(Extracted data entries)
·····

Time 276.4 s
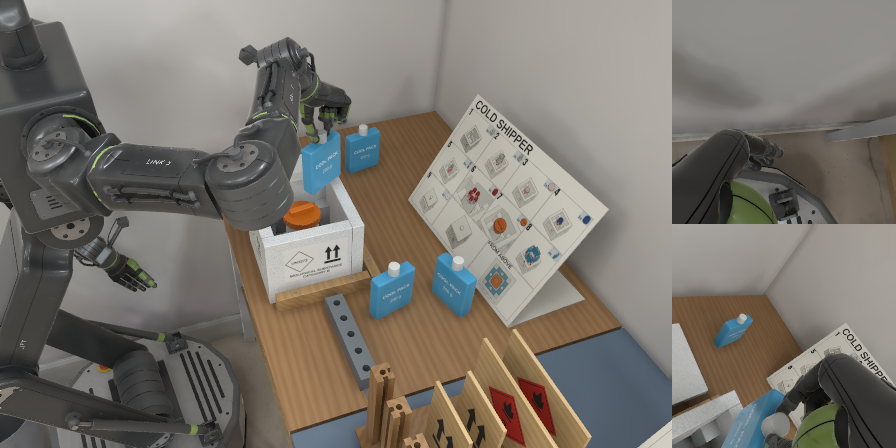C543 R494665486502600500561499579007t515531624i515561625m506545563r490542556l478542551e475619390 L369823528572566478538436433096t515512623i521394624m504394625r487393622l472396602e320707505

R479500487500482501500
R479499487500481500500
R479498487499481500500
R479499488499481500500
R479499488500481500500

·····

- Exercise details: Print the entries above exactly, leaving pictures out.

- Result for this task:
Time 276.4 s
C543 R494665486502600500561499579007t515531624i515561625m506545563r490542556l478542551e475619390 L369823528572566478538436433096t515512623i521394624m504394625r487393622l472396602e320707505

R479500487500482501500
R479499487500481500500
R479498487499481500500
R479499488499481500500
R479499488500481500500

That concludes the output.